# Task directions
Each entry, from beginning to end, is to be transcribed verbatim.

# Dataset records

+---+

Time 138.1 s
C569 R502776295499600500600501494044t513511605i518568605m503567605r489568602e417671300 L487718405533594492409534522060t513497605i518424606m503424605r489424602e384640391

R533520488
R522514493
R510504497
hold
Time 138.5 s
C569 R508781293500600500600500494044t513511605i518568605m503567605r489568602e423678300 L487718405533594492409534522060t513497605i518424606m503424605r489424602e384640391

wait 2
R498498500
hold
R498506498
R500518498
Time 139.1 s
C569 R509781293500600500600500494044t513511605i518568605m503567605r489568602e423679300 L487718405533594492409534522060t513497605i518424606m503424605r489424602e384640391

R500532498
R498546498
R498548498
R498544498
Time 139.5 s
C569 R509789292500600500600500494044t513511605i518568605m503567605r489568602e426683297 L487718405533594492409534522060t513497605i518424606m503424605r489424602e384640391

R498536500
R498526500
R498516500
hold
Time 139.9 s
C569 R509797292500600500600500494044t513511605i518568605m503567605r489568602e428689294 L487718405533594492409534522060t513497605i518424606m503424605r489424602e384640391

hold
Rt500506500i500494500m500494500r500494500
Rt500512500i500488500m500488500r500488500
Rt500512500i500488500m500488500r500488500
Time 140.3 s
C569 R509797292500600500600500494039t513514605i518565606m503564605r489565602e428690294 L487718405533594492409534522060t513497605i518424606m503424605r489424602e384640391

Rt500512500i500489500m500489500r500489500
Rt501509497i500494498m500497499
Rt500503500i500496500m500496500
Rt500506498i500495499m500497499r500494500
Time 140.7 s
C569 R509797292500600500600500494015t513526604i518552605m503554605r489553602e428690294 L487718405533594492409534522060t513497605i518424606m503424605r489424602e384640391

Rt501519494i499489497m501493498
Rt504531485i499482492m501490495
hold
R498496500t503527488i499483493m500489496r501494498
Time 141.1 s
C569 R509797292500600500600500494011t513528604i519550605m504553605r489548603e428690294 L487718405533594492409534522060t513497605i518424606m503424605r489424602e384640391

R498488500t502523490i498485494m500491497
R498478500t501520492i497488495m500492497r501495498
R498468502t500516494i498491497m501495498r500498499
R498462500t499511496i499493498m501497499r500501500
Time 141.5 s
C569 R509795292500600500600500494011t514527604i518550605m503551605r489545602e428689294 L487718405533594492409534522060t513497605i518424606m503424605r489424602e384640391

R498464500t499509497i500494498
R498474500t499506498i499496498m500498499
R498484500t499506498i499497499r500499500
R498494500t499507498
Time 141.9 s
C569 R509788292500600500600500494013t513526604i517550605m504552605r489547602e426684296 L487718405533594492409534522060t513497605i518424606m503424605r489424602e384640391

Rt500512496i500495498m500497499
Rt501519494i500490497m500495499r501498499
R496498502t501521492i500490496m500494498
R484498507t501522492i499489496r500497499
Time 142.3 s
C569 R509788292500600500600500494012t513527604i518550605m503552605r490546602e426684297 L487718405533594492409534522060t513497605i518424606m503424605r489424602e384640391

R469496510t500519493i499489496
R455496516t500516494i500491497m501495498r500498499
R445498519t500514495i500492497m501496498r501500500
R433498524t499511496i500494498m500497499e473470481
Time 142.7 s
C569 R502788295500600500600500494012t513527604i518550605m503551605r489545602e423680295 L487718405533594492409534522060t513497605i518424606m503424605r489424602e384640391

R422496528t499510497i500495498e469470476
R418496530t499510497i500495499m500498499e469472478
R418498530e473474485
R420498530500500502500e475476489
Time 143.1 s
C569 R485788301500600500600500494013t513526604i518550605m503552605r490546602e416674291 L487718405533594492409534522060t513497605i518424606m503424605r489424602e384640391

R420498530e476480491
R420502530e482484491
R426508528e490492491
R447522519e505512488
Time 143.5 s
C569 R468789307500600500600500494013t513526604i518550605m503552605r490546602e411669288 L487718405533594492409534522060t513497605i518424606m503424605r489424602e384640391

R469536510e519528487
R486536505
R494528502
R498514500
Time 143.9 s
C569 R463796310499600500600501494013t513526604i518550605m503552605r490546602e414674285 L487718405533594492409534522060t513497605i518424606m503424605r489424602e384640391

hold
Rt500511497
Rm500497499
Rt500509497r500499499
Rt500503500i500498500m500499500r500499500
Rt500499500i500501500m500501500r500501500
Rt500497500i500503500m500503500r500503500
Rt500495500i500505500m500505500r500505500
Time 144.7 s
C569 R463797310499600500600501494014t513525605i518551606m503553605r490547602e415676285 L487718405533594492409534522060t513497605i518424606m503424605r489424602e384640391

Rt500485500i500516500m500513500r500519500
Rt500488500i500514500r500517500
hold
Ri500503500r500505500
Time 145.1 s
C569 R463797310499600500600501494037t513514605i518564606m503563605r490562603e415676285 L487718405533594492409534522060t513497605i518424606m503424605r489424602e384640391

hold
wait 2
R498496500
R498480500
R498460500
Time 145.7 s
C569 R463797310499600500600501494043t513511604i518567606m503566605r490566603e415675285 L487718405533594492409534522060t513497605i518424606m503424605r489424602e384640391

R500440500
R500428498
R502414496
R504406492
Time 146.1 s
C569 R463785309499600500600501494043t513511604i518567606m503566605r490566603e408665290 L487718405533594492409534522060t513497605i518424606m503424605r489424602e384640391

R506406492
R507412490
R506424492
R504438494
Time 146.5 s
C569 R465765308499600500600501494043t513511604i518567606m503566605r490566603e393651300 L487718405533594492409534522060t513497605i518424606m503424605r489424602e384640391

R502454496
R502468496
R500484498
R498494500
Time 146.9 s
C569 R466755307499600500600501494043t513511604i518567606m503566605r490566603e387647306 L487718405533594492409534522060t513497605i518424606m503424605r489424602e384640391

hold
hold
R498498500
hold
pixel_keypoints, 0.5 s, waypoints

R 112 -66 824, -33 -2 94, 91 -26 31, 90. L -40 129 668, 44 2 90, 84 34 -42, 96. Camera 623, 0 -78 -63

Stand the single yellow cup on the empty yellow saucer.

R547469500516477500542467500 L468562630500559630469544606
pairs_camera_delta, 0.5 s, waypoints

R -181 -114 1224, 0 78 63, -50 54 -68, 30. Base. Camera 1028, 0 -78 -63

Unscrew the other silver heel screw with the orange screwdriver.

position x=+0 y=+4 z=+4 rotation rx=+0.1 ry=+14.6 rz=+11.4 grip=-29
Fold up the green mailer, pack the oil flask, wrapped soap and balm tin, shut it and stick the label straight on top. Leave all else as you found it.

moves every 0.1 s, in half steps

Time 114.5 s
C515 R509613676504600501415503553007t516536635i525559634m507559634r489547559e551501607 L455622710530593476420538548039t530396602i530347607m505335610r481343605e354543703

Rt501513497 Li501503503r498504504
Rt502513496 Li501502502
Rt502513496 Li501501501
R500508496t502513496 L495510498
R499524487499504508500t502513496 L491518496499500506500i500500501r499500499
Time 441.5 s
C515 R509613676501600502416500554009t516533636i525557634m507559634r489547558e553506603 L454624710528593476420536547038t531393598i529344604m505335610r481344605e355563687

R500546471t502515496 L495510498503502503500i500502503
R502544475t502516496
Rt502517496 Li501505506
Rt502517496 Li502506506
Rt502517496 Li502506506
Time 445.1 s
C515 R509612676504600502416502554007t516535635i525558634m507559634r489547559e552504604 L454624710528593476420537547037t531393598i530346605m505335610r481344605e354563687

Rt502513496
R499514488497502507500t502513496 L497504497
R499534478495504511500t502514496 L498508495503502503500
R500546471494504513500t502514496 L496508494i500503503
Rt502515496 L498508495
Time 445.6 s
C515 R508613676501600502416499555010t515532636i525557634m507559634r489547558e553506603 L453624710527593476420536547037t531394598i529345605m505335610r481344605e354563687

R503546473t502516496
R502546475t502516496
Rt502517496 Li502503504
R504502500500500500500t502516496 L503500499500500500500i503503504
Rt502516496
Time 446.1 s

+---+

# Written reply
Time 138.1 s
C569 R502776295499600500600501494044t513511605i518568605m503567605r489568602e417671300 L487718405533594492409534522060t513497605i518424606m503424605r489424602e384640391

R533520488
R522514493
R510504497
hold
Time 138.5 s
C569 R508781293500600500600500494044t513511605i518568605m503567605r489568602e423678300 L487718405533594492409534522060t513497605i518424606m503424605r489424602e384640391

wait 2
R498498500
hold
R498506498
R500518498
Time 139.1 s
C569 R509781293500600500600500494044t513511605i518568605m503567605r489568602e423679300 L487718405533594492409534522060t513497605i518424606m503424605r489424602e384640391

R500532498
R498546498
R498548498
R498544498
Time 139.5 s
C569 R509789292500600500600500494044t513511605i518568605m503567605r489568602e426683297 L487718405533594492409534522060t513497605i518424606m503424605r489424602e384640391

R498536500
R498526500
R498516500
hold
Time 139.9 s
C569 R509797292500600500600500494044t513511605i518568605m503567605r489568602e428689294 L487718405533594492409534522060t513497605i518424606m503424605r489424602e384640391

hold
Rt500506500i500494500m500494500r500494500
Rt500512500i500488500m500488500r500488500
Rt500512500i500488500m500488500r500488500
Time 140.3 s
C569 R509797292500600500600500494039t513514605i518565606m503564605r489565602e428690294 L487718405533594492409534522060t513497605i518424606m503424605r489424602e384640391

Rt500512500i500489500m500489500r500489500
Rt501509497i500494498m500497499
Rt500503500i500496500m500496500
Rt500506498i500495499m500497499r500494500
Time 140.7 s
C569 R509797292500600500600500494015t513526604i518552605m503554605r489553602e428690294 L487718405533594492409534522060t513497605i518424606m503424605r489424602e384640391

Rt501519494i499489497m501493498
Rt504531485i499482492m501490495
hold
R498496500t503527488i499483493m500489496r501494498
Time 141.1 s
C569 R509797292500600500600500494011t513528604i519550605m504553605r489548603e428690294 L487718405533594492409534522060t513497605i518424606m503424605r489424602e384640391

R498488500t502523490i498485494m500491497
R498478500t501520492i497488495m500492497r501495498
R498468502t500516494i498491497m501495498r500498499
R498462500t499511496i499493498m501497499r500501500
Time 141.5 s
C569 R509795292500600500600500494011t514527604i518550605m503551605r489545602e428689294 L487718405533594492409534522060t513497605i518424606m503424605r489424602e384640391

R498464500t499509497i500494498
R498474500t499506498i499496498m500498499
R498484500t499506498i499497499r500499500
R498494500t499507498
Time 141.9 s
C569 R509788292500600500600500494013t513526604i517550605m504552605r489547602e426684296 L487718405533594492409534522060t513497605i518424606m503424605r489424602e384640391

Rt500512496i500495498m500497499
Rt501519494i500490497m500495499r501498499
R496498502t501521492i500490496m500494498
R484498507t501522492i499489496r500497499
Time 142.3 s
C569 R509788292500600500600500494012t513527604i518550605m503552605r490546602e426684297 L487718405533594492409534522060t513497605i518424606m503424605r489424602e384640391

R469496510t500519493i499489496
R455496516t500516494i500491497m501495498r500498499
R445498519t500514495i500492497m501496498r501500500
R433498524t499511496i500494498m500497499e473470481
Time 142.7 s
C569 R502788295500600500600500494012t513527604i518550605m503551605r489545602e423680295 L487718405533594492409534522060t513497605i518424606m503424605r489424602e384640391

R422496528t499510497i500495498e469470476
R418496530t499510497i500495499m500498499e469472478
R418498530e473474485
R420498530500500502500e475476489
Time 143.1 s
C569 R485788301500600500600500494013t513526604i518550605m503552605r490546602e416674291 L487718405533594492409534522060t513497605i518424606m503424605r489424602e384640391

R420498530e476480491
R420502530e482484491
R426508528e490492491
R447522519e505512488
Time 143.5 s
C569 R468789307500600500600500494013t513526604i518550605m503552605r490546602e411669288 L487718405533594492409534522060t513497605i518424606m503424605r489424602e384640391

R469536510e519528487
R486536505
R494528502
R498514500
Time 143.9 s
C569 R463796310499600500600501494013t513526604i518550605m503552605r490546602e414674285 L487718405533594492409534522060t513497605i518424606m503424605r489424602e384640391

hold
Rt500511497
Rm500497499
Rt500509497r500499499
Rt500503500i500498500m500499500r500499500
Rt500499500i500501500m500501500r500501500
Rt500497500i500503500m500503500r500503500
Rt500495500i500505500m500505500r500505500
Time 144.7 s
C569 R463797310499600500600501494014t513525605i518551606m503553605r490547602e415676285 L487718405533594492409534522060t513497605i518424606m503424605r489424602e384640391

Rt500485500i500516500m500513500r500519500
Rt500488500i500514500r500517500
hold
Ri500503500r500505500
Time 145.1 s
C569 R463797310499600500600501494037t513514605i518564606m503563605r490562603e415676285 L487718405533594492409534522060t513497605i518424606m503424605r489424602e384640391

hold
wait 2
R498496500
R498480500
R498460500
Time 145.7 s
C569 R463797310499600500600501494043t513511604i518567606m503566605r490566603e415675285 L487718405533594492409534522060t513497605i518424606m503424605r489424602e384640391

R500440500
R500428498
R502414496
R504406492
Time 146.1 s
C569 R463785309499600500600501494043t513511604i518567606m503566605r490566603e408665290 L487718405533594492409534522060t513497605i518424606m503424605r489424602e384640391

R506406492
R507412490
R506424492
R504438494
Time 146.5 s
C569 R465765308499600500600501494043t513511604i518567606m503566605r490566603e393651300 L487718405533594492409534522060t513497605i518424606m503424605r489424602e384640391

R502454496
R502468496
R500484498
R498494500
Time 146.9 s
C569 R466755307499600500600501494043t513511604i518567606m503566605r490566603e387647306 L487718405533594492409534522060t513497605i518424606m503424605r489424602e384640391

hold
hold
R498498500
hold
pixel_keypoints, 0.5 s, waypoints

R 112 -66 824, -33 -2 94, 91 -26 31, 90. L -40 129 668, 44 2 90, 84 34 -42, 96. Camera 623, 0 -78 -63

Stand the single yellow cup on the empty yellow saucer.

R547469500516477500542467500 L468562630500559630469544606
pairs_camera_delta, 0.5 s, waypoints

R -181 -114 1224, 0 78 63, -50 54 -68, 30. Base. Camera 1028, 0 -78 -63

Unscrew the other silver heel screw with the orange screwdriver.

position x=+0 y=+4 z=+4 rotation rx=+0.1 ry=+14.6 rz=+11.4 grip=-29
Fold up the green mailer, pack the oil flask, wrapped soap and balm tin, shut it and stick the label straight on top. Leave all else as you found it.

moves every 0.1 s, in half steps

Time 114.5 s
C515 R509613676504600501415503553007t516536635i525559634m507559634r489547559e551501607 L455622710530593476420538548039t530396602i530347607m505335610r481343605e354543703

Rt501513497 Li501503503r498504504
Rt502513496 Li501502502
Rt502513496 Li501501501
R500508496t502513496 L495510498
R499524487499504508500t502513496 L491518496499500506500i500500501r499500499
Time 441.5 s
C515 R509613676501600502416500554009t516533636i525557634m507559634r489547558e553506603 L454624710528593476420536547038t531393598i529344604m505335610r481344605e355563687

R500546471t502515496 L495510498503502503500i500502503
R502544475t502516496
Rt502517496 Li501505506
Rt502517496 Li502506506
Rt502517496 Li502506506
Time 445.1 s
C515 R509612676504600502416502554007t516535635i525558634m507559634r489547559e552504604 L454624710528593476420537547037t531393598i530346605m505335610r481344605e354563687

Rt502513496
R499514488497502507500t502513496 L497504497
R499534478495504511500t502514496 L498508495503502503500
R500546471494504513500t502514496 L496508494i500503503
Rt502515496 L498508495
Time 445.6 s
C515 R508613676501600502416499555010t515532636i525557634m507559634r489547558e553506603 L453624710527593476420536547037t531394598i529345605m505335610r481344605e354563687

R503546473t502516496
R502546475t502516496
Rt502517496 Li502503504
R504502500500500500500t502516496 L503500499500500500500i503503504
Rt502516496
Time 446.1 s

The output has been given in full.